Brian_Barker · January 9, 2013, 6:33am

This poses a nice paradox. According to your own stricture, you shouldn't be criticising Mr Novak unless you can be sure that he cannot be correct in even questioning your claim. And again, according to your same requirement, you cannot be sure that he cannot be correct to question your claim until you have posted a proof of your belief - in other words a proof of your original claim.

;^)

Brian Barker

gordom · January 9, 2013, 10:02am

W dniu 2013-01-09 07:17, Brian Barker pisze:

I would appreciate your help with the regular expressions. I have a
document consisting of hundreds of lines. A small sample is here:

Set: 01SA34509
0109SA
011017B
01020207B
010902B
01090002
011007B
01090001
090110
Set: 0134501
011101
01110102
01110103
080908
Set: 0111679SE
0111SE

I need to delete all text except these lines started with word "Set".
If I use "set:.+" regular expression, all these lines, that should be
kept, are selected. I cant find a way to reverse this selection. I
tried "[^set:.+].+" and "[^(set:.+)].+" but they don't work. Could you
please give me any clues?

I think this is fairly simple. I'm assuming that your "lines" are
actually separate paragraphs, in fact: that they are separated by
paragraph breaks, not line breaks, that is.
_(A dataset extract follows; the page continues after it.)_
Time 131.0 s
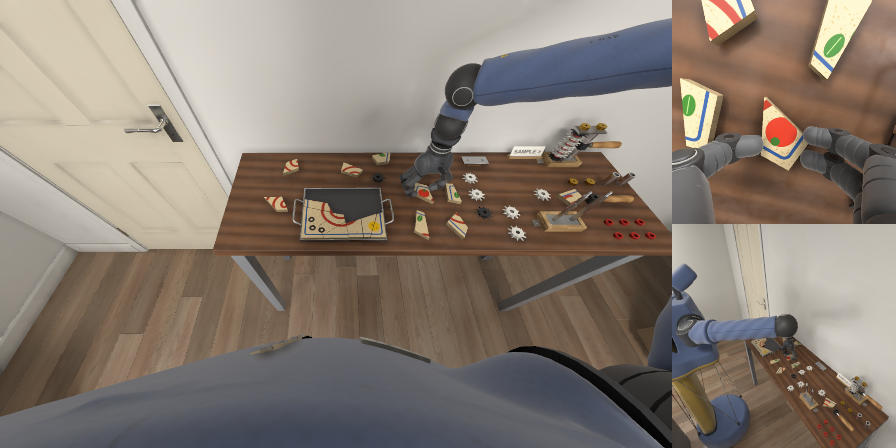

o Using Find & Replace with "Regular expressions" ticked, search for
^Set and click Find All. This will select just those words, where they
occur at the start of a line, not the whole lines.
o Click the down-arrow at the right of the Apply Style window in the
Formatting toolbar, and select some (paragraph) style different from the
style of your text (perhaps Heading?). Since this is a paragraph style,
it will apply to the whole of each relevant line (paragraph), not just
the selected occurrences of the word "Set".
o Back in the Find & Replace dialogue, click "Search for Styles", choose
your original style (perhaps Default?) in the "Search for" box, and
click Find All.
o Press Delete to remove all the unwanted lines.
o Tick "Regular expressions" again, and search for ^$ - replacing with
nothing. Click Replace All. This removes the empty paragraphs left by
the previous process.
o Go to Edit | Select All (or press Ctrl+A) and use the Apply Style
window again to reset your paragraph style appropriately (to Default?).

I trust this helps.

Brian Barker

It seems to work indeed. Thank you very much :-). Regards,

gordom

Johnny_Rosenberg · January 9, 2013, 12:26pm

This worked for me with your example lines a minute ago:

Ctrl+h (or whatever method you prefer for opening the Search and
Replace dialogue).
☒ Regular expressions
Search for: ^[^S][^e][^t].*$
Replace with: (leave empty)
Click Replace All

Search for: ^$
Leave everything else as is
Click Replace All.

Done.

The funny thing is that the last part didn't work for me maybe ten
minutes ago, but I must have done something slightly different that
time…

So, in short terms:
1. Replace all ^[^S][^e][^t].*$ with nothing (regular expressions on).
2. Replace all ^$ with nothing (regular expressions still on).
Done.

Step 1 would also erase lines starting with ”set” and ”SET”, so if you
want to keep all possible combinations for the word ”set”, you should
rather try: ^[^Ss][^Ee][^Tt].*$
I didn't try that myself, but it should work. There is always Undo if
it doesn't…

Kind regards

Johnny Rosenberg
ジョニー・ローゼンバーグ

Johnny_Rosenberg · January 9, 2013, 12:37pm

Okay, forget it. This keeps everything that starts with an S, not only
the Set lines…
If that's not at problem, this is a fast way, otherwise it could
require quite some manual work or further Seach and Replace
operations.
I'll give it a few more thoughts…

Kind regards

Johnny Rosenberg
ジョニー・ローゼンバーグ

Johnny_Rosenberg · January 9, 2013, 12:48pm

Another method:
1. Ctrl+h, Search for: ^Set.*$
2. ☒ Regular expressions, click Search all. Close the dialogue.
3. Ctrl+x Ctrl+a Ctrl+v Ctrl+h
4. Search for: Set
5. Replace with: \nSet
6. ☒ Regular expressions, click Replace all. Close the dialogue.
7. Remove the first line, which now is empty, manually.

Done.
Looks like many steps, but it is quick, actually.

Kind regards

Johnny Rosenberg
ジョニー・ローゼンバーグ

Johnny_Rosenberg · January 9, 2013, 1:03pm

Maybe we should do a feature request.
Somewhere in the dialogue, there could be something like this:
☐ Inverse Search/Replace

Leaving it like this, everything should work like usual.

☒ Inverse Search/Replace
Now, Search should find first non-match, Search all should find all
non-matches, Replace should work as usual – that is replace the
currently highlighted text and Replace all should replace all
non-matches.

Just an idea.

Johnny Rosenberg

Tom_Davies · January 9, 2013, 1:18pm

Hi
That does sound fairly insane and unlikely to ever be useful. I like it!! It would be great to have even if it's just to show-off that LO is ahead of the game in yet another way.
Regards from
Tom